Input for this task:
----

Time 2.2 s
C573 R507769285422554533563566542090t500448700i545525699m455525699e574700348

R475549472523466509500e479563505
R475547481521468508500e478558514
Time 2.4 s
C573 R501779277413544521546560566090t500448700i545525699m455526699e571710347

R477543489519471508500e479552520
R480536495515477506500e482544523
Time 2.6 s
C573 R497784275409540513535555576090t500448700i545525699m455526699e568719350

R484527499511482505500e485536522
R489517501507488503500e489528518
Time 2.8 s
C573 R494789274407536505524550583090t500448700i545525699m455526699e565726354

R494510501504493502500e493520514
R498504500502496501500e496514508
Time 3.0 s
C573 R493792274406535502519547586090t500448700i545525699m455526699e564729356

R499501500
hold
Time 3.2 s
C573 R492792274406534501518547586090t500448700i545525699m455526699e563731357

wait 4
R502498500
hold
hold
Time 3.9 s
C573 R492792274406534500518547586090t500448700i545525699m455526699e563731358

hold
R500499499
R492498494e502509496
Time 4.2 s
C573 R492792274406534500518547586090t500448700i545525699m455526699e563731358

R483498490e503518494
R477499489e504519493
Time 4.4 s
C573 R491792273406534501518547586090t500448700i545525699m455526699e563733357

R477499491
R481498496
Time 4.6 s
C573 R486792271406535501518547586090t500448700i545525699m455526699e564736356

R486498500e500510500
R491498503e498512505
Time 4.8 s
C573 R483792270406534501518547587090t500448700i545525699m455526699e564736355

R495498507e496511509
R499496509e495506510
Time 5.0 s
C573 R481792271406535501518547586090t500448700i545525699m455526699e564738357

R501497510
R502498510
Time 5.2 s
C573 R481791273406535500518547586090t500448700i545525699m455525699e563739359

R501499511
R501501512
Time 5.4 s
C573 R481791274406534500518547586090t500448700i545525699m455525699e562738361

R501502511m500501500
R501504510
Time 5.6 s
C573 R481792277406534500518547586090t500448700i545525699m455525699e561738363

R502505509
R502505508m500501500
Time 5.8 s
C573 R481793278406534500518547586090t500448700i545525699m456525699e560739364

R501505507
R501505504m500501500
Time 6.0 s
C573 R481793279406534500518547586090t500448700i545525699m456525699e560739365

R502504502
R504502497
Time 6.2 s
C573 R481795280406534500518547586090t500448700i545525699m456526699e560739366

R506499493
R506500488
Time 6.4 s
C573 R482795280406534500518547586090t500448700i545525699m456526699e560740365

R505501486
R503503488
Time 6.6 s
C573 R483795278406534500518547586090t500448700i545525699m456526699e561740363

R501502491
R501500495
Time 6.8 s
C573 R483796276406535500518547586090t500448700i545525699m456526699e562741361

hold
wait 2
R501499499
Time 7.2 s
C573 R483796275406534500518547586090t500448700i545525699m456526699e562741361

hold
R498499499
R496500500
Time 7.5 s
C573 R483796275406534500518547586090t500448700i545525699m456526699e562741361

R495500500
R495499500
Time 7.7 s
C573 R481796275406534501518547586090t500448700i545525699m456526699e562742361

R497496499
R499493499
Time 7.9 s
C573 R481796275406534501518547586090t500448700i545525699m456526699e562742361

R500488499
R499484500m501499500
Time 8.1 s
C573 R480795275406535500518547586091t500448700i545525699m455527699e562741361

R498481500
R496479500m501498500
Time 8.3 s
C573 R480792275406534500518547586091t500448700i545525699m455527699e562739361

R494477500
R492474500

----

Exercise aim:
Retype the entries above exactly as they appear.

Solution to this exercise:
Time 2.2 s
C573 R507769285422554533563566542090t500448700i545525699m455525699e574700348

R475549472523466509500e479563505
R475547481521468508500e478558514
Time 2.4 s
C573 R501779277413544521546560566090t500448700i545525699m455526699e571710347

R477543489519471508500e479552520
R480536495515477506500e482544523
Time 2.6 s
C573 R497784275409540513535555576090t500448700i545525699m455526699e568719350

R484527499511482505500e485536522
R489517501507488503500e489528518
Time 2.8 s
C573 R494789274407536505524550583090t500448700i545525699m455526699e565726354

R494510501504493502500e493520514
R498504500502496501500e496514508
Time 3.0 s
C573 R493792274406535502519547586090t500448700i545525699m455526699e564729356

R499501500
hold
Time 3.2 s
C573 R492792274406534501518547586090t500448700i545525699m455526699e563731357

wait 4
R502498500
hold
hold
Time 3.9 s
C573 R492792274406534500518547586090t500448700i545525699m455526699e563731358

hold
R500499499
R492498494e502509496
Time 4.2 s
C573 R492792274406534500518547586090t500448700i545525699m455526699e563731358

R483498490e503518494
R477499489e504519493
Time 4.4 s
C573 R491792273406534501518547586090t500448700i545525699m455526699e563733357

R477499491
R481498496
Time 4.6 s
C573 R486792271406535501518547586090t500448700i545525699m455526699e564736356

R486498500e500510500
R491498503e498512505
Time 4.8 s
C573 R483792270406534501518547587090t500448700i545525699m455526699e564736355

R495498507e496511509
R499496509e495506510
Time 5.0 s
C573 R481792271406535501518547586090t500448700i545525699m455526699e564738357

R501497510
R502498510
Time 5.2 s
C573 R481791273406535500518547586090t500448700i545525699m455525699e563739359

R501499511
R501501512
Time 5.4 s
C573 R481791274406534500518547586090t500448700i545525699m455525699e562738361

R501502511m500501500
R501504510
Time 5.6 s
C573 R481792277406534500518547586090t500448700i545525699m455525699e561738363

R502505509
R502505508m500501500
Time 5.8 s
C573 R481793278406534500518547586090t500448700i545525699m456525699e560739364

R501505507
R501505504m500501500
Time 6.0 s
C573 R481793279406534500518547586090t500448700i545525699m456525699e560739365

R502504502
R504502497
Time 6.2 s
C573 R481795280406534500518547586090t500448700i545525699m456526699e560739366

R506499493
R506500488
Time 6.4 s
C573 R482795280406534500518547586090t500448700i545525699m456526699e560740365

R505501486
R503503488
Time 6.6 s
C573 R483795278406534500518547586090t500448700i545525699m456526699e561740363

R501502491
R501500495
Time 6.8 s
C573 R483796276406535500518547586090t500448700i545525699m456526699e562741361

hold
wait 2
R501499499
Time 7.2 s
C573 R483796275406534500518547586090t500448700i545525699m456526699e562741361

hold
R498499499
R496500500
Time 7.5 s
C573 R483796275406534500518547586090t500448700i545525699m456526699e562741361

R495500500
R495499500
Time 7.7 s
C573 R481796275406534501518547586090t500448700i545525699m456526699e562742361

R497496499
R499493499
Time 7.9 s
C573 R481796275406534501518547586090t500448700i545525699m456526699e562742361

R500488499
R499484500m501499500
Time 8.1 s
C573 R480795275406535500518547586091t500448700i545525699m455527699e562741361

R498481500
R496479500m501498500
Time 8.3 s
C573 R480792275406534500518547586091t500448700i545525699m455527699e562739361

R494477500
R492474500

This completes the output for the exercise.